De nieuwsgierige.
Er zou een boek, een dik boek te maken zijn over onze tegenwoordige dienstboden, ofschoon deze in vroeger dagen, zonder twijfel, even als nu slechte hoedanigheden zullen gehad hebben. Wat men echter nu maar zeer zelden meer vindt - tenzij in de romans en op het tooneel - is de dienstbode, die zooveel jaren in onze familiën vertoefde, dat zij er als het ware een lid van geworden was en ook met alle mogelijke onderscheiding behandeld werd.
Vandaag zijn de meeste dienstboden niet zelden de vijanden der meesters; zij zijn eischend, werken niet meer dan zij hoogst noodzakelijk moeten, maken groot toilette, gaan zooveel mogelijk uit, leggen als het ware de meesters de wet op, veranderen om de drie of vier maanden en nemen niet zelden dit of dat geheim uit het huis meê, dat ge lang nadien - natuurlijk vergroot of gansch verwrongen - als een onwelkome gast op uwen weg ontmoet.
Hoe is dat gebeurde, hetwelk gij het liefst zaagt vergeten worden - hoe nietig dan ook in zijne werkelijkheid - hoe is dit op straat gekomen? Uwe vrouw heeft het niet gezegd; uwe kinderen wisten het niet. 't Is waar, doch gij vergeet die logé van drie of vier maanden, die door uwe kamers gewandeld, door het sleutelgat geloerd, die hier en daar een woord opgevangen en deze, nooit met welwillendheid, met andere woorden en daden saam geknoopt heeft.
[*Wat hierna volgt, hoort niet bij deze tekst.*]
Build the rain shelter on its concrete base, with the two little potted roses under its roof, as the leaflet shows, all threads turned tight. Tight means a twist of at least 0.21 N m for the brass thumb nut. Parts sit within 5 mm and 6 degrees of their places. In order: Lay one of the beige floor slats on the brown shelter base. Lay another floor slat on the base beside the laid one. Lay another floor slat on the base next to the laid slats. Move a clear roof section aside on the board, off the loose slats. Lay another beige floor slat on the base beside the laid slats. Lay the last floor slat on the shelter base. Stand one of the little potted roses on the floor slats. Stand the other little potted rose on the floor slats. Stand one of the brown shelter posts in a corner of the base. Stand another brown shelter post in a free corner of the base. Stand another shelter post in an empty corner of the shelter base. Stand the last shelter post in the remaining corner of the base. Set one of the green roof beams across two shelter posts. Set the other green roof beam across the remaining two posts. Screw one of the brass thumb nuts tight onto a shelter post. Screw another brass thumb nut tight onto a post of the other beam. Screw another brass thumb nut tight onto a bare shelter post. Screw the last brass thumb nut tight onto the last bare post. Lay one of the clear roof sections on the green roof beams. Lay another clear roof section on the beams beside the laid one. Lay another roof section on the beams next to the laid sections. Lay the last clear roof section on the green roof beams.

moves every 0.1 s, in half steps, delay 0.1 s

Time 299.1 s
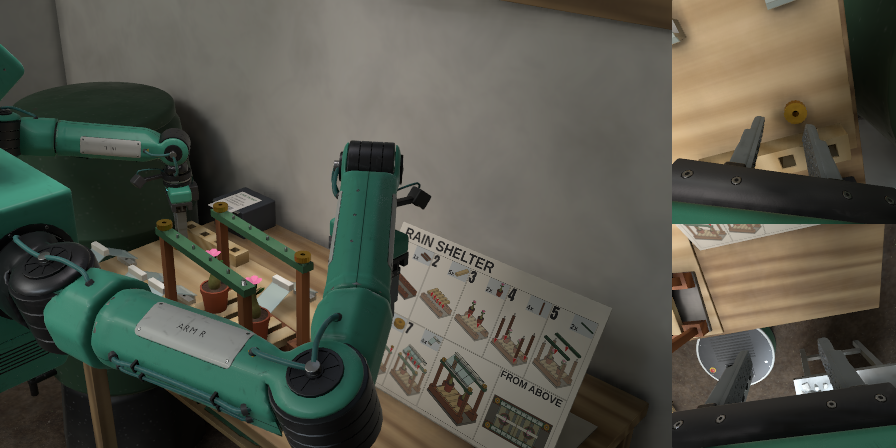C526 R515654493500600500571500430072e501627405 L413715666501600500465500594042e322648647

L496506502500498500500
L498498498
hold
Zeker, daar zijn nog eerlijke dienstboden, ja; maar dan vindt men ze gewis het talrijkste bij diegenen, welke nog niet lang het dorp en het vaderlijk huis verlaten hebben. Zoodra zij eenigen tijd in de stad hebben rondgezwalkt, hebben zij niet zelden eigenschappen verkregen, die hun, waren zij gekend, juist niet tot aanbeveling zouden dienen.
Jean Lulves heeft een dier luistervinken, waarvan wij hooger spraken, op het doek willen brengen. Deze heeft juist de tafel na het ontbijt afgenomen, en hij weet dat de nu volgende oogenblikken de meest vertrouwelijke in het huisgezin zijn. Hij heeft door de andere deur iemand hooren binnen komen en nu moet hij seffens eens zien wat en wie het is. De nieuwsgierigheid wordt erg gestraft.
De straf valt echter niet op den nieuwsgierige, maar wel op de meesters.
Nu, dat de voorwerpen gebroken zijn - bij ongeluk, natuurlijk! - zouden Mijnheer en Mevrouw nog al lichtelijk door de vingers zien; maar als de nieuwsgierige nu nog deze of gene bijzonderheid heeft weten te betrappen, die men het liefst zou verborgen houden, dan breekt hij misschien later nog naam en faam.
Melkkan en suikerpot kunnen vervangen worden; maar naam en faam, indien zij gescheurd zijn, kunnen enkel worden geplakt en de scheur in de faam, gelijk in het porcelein, blijft altijd min of meer door eene zwarte streep afgeteekend.